When we move students on from block to text programming, we want to transfer the learning that they have made on block coding into text programming. When we are transferring learning we want to transfer knowledge from one context into another. In moving from one context to another we need to think in an analogical manner such that when we know how to solve a problem in one domain we can use it to help us solve a problem in another domain. The use of analogous examples helps learners see the deeper structure. We do this by seeking out deep structures and remove the surface structure of a problem. This approach is called expansive framing and we have expectation of future use in a different context. In contrast, bounded framing does not have utility beyond the current learning. Current learning needs to make connections to earlier contexts from which learners are expected to transfer in knowledge to the new context. Transfer of learning does not happen by itself; the teacher needs to make the connections explicit.

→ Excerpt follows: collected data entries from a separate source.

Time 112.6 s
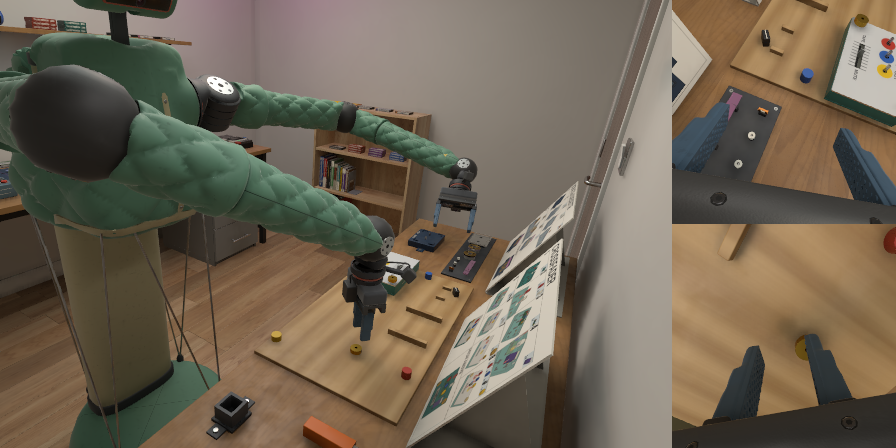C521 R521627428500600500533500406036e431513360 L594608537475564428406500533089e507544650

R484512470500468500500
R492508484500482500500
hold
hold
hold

Students learn programming better when they start with
block-based programming (Grover, 2021) because block-based programming makes
the bar to entry in programming more accessible. But students often find it
difficult making the transition from block to text programming. There are lots
of reasons why students find text-based coding more difficult including the
need to memorise syntax and commands (Grover, 2021).

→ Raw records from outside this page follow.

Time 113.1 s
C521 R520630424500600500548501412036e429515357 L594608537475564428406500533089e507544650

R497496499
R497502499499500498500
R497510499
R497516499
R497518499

There are lots of approaches that we can take to help support students transfer their knowledge from block to text-based programming. Firstly, we can show the equivalent code written in a block language side-by-side with code written in a text language. This has been shown to improve transfer of learning (Dann et al). Showing same algorithm but coded in different languages forms a mental mapping between the two languages (Wagner et al). For example, we can see Scratch block code and the equivalent text-based Python code below.
print(“What is your
name?”)
name=input()
print (“hello”, name)
One activity could be to get the students to match the corresponding line of code in each of the languages. For instance, say in Scratch is the same as print in Python. Another task would be to give students a piece of code in one language and ask them to translate into another language. You could begin by asking student to covert from the text to block, and as they progress then can then convert from block to text. Such scaffolded activities will reduce the load on working memory. By taking this approach we are focusing the attention of the pupils onto the deep structure. In other words we are drawing attention to the underlaying programming concepts such as sequencing, input and output as in the example above. A natural step on from this is to get student to plan their code using Scratch before writing it in Python. There are also dual modality systems that allow code to be translated between text based and block languages that can be used in a similar way as we have demonstrated here with Scratch and Python.

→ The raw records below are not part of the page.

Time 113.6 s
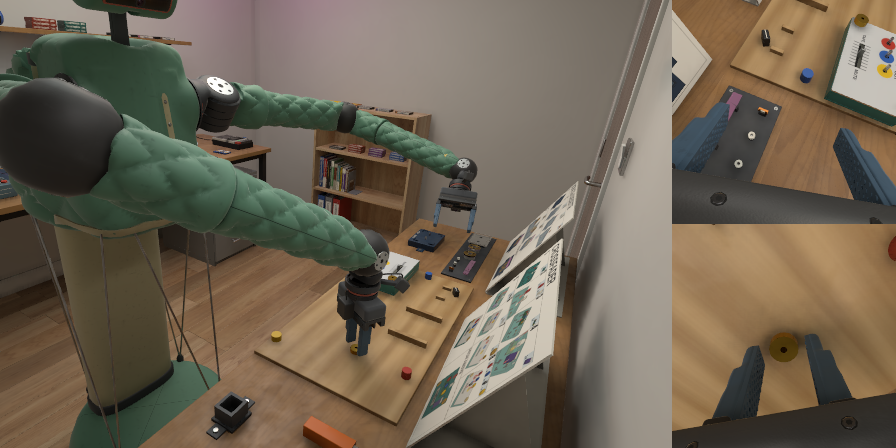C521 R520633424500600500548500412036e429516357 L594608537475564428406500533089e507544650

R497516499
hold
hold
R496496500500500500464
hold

Frame based editors are another way to bridge the transition
from from block to text programming. They
combine block and text based editors where operations are represented by
frames, with spaces to add values.
Similarly the use of prewritten reference statements in Micro
Python (Python for the Microbit) which is itself a text based language but statements
can be dragged into the editor in similar way as block programming and then modifying
the values. Such reference statements
mean that there is no need to remember the operations or syntax. The reference statements are like a cheat
sheet in the sidebar of the editor.
High level imperative programming languages possess the same concepts: variables, selection and iteration even if on the surface they look different.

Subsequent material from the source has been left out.